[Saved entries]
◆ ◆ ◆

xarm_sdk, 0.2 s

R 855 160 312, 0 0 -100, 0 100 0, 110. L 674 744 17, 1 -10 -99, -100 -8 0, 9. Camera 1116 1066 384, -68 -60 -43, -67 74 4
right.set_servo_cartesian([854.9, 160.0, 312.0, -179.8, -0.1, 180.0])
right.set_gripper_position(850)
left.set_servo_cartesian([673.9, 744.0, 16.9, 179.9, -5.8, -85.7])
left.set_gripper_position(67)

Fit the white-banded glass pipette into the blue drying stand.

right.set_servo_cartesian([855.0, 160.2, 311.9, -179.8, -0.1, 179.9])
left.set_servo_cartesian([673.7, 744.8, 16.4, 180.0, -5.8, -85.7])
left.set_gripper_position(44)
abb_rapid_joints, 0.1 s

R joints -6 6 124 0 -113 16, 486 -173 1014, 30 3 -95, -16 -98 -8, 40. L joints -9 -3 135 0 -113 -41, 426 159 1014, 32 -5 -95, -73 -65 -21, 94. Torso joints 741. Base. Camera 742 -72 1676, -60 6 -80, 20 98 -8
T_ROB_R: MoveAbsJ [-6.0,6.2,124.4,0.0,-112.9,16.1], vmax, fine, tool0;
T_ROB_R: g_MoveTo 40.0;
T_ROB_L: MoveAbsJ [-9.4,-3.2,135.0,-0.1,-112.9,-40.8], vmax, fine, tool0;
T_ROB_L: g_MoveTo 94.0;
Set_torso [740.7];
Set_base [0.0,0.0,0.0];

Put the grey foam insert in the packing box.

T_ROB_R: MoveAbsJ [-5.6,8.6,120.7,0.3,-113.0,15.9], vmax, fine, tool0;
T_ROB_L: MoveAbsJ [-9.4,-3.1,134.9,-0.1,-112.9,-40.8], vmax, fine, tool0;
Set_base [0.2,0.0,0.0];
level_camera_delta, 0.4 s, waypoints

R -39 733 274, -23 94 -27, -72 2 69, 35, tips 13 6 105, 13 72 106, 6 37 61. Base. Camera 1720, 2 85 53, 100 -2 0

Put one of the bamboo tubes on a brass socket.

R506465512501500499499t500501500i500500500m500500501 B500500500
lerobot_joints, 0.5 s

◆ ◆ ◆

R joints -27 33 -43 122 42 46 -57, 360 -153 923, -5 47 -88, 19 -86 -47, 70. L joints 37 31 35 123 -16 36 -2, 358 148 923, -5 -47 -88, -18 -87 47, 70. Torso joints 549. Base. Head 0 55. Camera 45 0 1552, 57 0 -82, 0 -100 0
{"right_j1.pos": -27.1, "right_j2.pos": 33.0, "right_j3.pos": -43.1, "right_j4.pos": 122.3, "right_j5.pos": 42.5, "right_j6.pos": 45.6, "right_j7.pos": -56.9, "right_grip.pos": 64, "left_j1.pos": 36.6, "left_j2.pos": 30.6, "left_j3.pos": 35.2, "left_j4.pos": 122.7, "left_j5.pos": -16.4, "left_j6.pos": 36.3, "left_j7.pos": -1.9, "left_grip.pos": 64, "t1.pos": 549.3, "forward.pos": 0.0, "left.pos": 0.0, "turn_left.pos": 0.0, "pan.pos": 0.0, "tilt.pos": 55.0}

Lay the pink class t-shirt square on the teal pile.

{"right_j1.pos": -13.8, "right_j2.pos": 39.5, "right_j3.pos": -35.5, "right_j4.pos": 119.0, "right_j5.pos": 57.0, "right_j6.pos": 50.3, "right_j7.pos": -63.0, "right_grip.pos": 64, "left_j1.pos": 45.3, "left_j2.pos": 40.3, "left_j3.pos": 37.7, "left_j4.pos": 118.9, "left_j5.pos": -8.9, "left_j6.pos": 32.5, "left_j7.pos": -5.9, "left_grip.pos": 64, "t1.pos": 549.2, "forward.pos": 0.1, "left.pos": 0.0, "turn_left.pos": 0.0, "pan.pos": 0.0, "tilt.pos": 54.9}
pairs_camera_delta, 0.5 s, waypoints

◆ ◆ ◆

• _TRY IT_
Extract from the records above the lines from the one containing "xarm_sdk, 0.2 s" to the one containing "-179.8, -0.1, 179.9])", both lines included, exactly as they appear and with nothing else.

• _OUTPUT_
xarm_sdk, 0.2 s

R 855 160 312, 0 0 -100, 0 100 0, 110. L 674 744 17, 1 -10 -99, -100 -8 0, 9. Camera 1116 1066 384, -68 -60 -43, -67 74 4
right.set_servo_cartesian([854.9, 160.0, 312.0, -179.8, -0.1, 180.0])
right.set_gripper_position(850)
left.set_servo_cartesian([673.9, 744.0, 16.9, 179.9, -5.8, -85.7])
left.set_gripper_position(67)

Fit the white-banded glass pipette into the blue drying stand.

right.set_servo_cartesian([855.0, 160.2, 311.9, -179.8, -0.1, 179.9])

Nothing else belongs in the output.